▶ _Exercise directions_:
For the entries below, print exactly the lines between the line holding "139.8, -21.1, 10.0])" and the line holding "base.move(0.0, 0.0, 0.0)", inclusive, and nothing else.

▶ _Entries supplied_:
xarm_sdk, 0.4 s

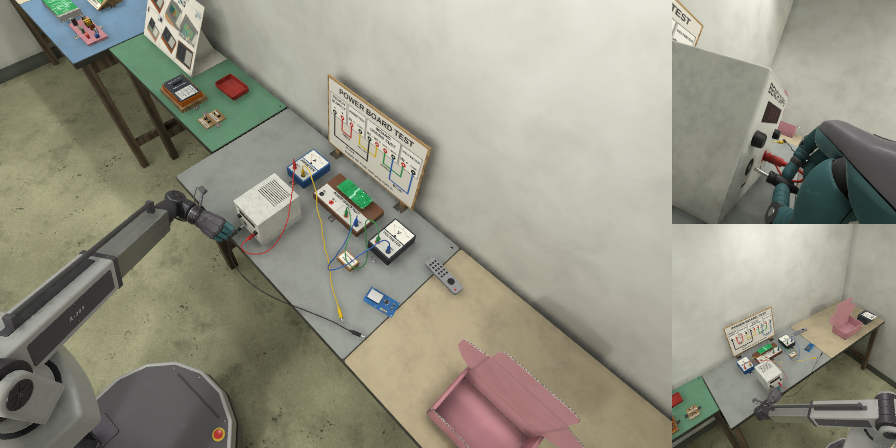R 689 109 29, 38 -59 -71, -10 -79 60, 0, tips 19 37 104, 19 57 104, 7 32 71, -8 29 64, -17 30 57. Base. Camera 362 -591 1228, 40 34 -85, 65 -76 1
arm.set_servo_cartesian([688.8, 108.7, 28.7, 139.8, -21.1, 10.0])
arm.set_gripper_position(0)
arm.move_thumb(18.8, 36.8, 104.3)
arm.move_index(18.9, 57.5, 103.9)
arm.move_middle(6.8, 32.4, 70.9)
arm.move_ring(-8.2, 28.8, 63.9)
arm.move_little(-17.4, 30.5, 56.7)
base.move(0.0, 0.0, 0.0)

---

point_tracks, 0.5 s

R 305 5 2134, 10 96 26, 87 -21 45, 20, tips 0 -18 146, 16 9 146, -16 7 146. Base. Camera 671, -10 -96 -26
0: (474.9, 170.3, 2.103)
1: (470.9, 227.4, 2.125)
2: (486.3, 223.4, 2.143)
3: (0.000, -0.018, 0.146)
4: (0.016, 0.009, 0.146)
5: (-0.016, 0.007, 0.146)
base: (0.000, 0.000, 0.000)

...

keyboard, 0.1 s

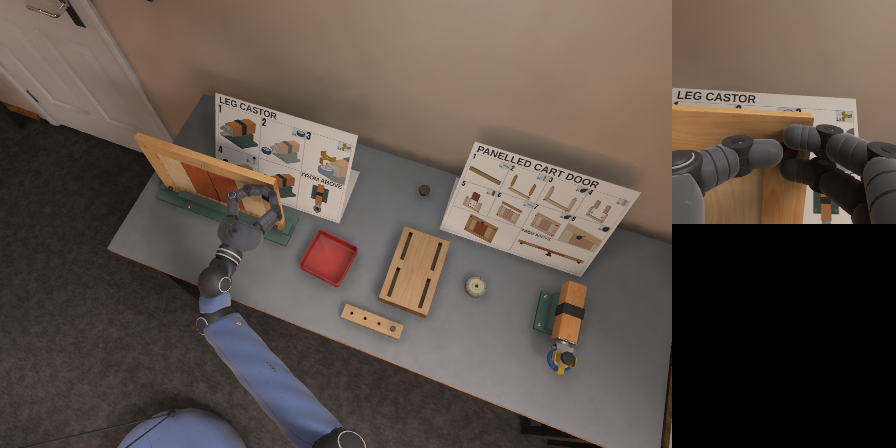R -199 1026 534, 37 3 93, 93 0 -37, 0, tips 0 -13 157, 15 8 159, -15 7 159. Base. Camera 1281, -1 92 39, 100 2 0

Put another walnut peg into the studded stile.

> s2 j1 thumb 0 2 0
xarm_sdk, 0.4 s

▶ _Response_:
arm.set_servo_cartesian([688.8, 108.7, 28.7, 139.8, -21.1, 10.0])
arm.set_gripper_position(0)
arm.move_thumb(18.8, 36.8, 104.3)
arm.move_index(18.9, 57.5, 103.9)
arm.move_middle(6.8, 32.4, 70.9)
arm.move_ring(-8.2, 28.8, 63.9)
arm.move_little(-17.4, 30.5, 56.7)
base.move(0.0, 0.0, 0.0)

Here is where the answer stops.